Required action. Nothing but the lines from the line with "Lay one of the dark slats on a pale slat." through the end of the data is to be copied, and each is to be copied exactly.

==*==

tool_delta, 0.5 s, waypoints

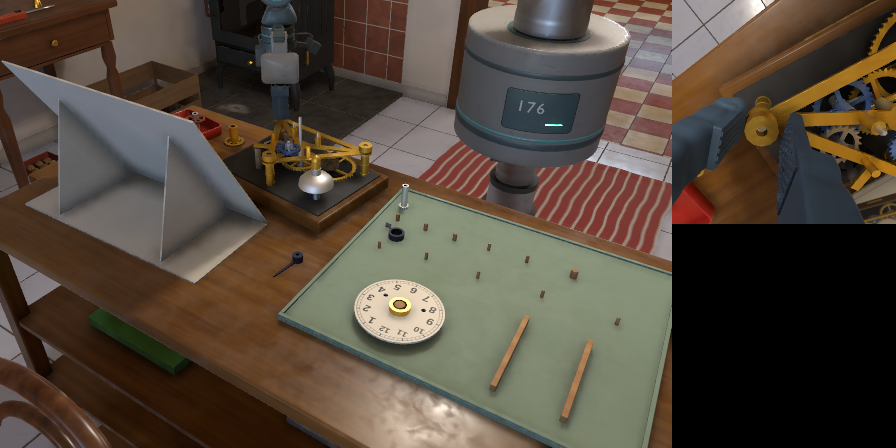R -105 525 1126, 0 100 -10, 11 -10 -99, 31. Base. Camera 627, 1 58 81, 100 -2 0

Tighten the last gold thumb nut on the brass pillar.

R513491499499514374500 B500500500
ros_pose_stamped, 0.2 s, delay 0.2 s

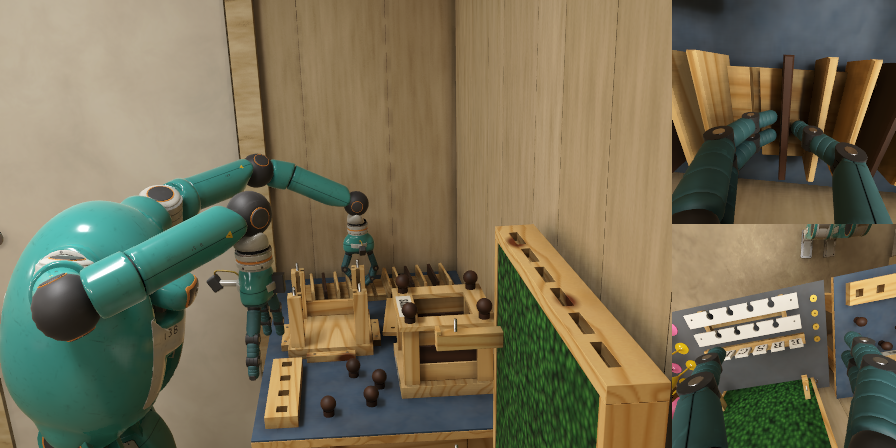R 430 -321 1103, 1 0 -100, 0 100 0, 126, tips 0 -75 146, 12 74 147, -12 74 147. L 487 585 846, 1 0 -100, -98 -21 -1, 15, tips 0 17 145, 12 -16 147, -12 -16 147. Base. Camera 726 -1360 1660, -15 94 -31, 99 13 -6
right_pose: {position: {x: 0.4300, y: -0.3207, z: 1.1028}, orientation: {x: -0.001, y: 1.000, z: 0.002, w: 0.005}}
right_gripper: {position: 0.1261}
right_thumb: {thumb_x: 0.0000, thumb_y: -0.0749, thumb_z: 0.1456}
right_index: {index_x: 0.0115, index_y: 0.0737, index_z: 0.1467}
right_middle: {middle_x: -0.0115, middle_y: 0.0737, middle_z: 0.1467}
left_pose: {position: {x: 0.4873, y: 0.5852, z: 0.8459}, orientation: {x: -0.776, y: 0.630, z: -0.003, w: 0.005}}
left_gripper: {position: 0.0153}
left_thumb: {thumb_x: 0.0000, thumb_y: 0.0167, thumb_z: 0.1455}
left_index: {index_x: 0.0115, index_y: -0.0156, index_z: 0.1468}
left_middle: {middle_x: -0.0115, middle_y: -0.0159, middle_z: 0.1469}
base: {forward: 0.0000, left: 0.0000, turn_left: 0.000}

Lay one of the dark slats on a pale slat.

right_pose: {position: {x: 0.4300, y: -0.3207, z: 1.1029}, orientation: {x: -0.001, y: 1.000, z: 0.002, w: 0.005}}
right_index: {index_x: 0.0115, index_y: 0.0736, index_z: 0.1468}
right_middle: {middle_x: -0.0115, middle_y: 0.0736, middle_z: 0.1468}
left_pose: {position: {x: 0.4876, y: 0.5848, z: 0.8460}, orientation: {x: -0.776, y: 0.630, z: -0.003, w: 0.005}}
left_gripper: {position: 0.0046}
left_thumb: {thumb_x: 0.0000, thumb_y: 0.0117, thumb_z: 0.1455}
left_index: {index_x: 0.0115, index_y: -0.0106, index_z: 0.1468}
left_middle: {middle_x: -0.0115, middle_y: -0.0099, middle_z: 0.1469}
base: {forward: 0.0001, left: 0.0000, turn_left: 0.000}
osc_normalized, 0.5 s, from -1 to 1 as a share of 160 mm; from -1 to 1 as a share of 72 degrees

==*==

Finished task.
Lay one of the dark slats on a pale slat.

right_pose: {position: {x: 0.4300, y: -0.3207, z: 1.1029}, orientation: {x: -0.001, y: 1.000, z: 0.002, w: 0.005}}
right_index: {index_x: 0.0115, index_y: 0.0736, index_z: 0.1468}
right_middle: {middle_x: -0.0115, middle_y: 0.0736, middle_z: 0.1468}
left_pose: {position: {x: 0.4876, y: 0.5848, z: 0.8460}, orientation: {x: -0.776, y: 0.630, z: -0.003, w: 0.005}}
left_gripper: {position: 0.0046}
left_thumb: {thumb_x: 0.0000, thumb_y: 0.0117, thumb_z: 0.1455}
left_index: {index_x: 0.0115, index_y: -0.0106, index_z: 0.1468}
left_middle: {middle_x: -0.0115, middle_y: -0.0099, middle_z: 0.1469}
base: {forward: 0.0001, left: 0.0000, turn_left: 0.000}
osc_normalized, 0.5 s, from -1 to 1 as a share of 160 mm; from -1 to 1 as a share of 72 degrees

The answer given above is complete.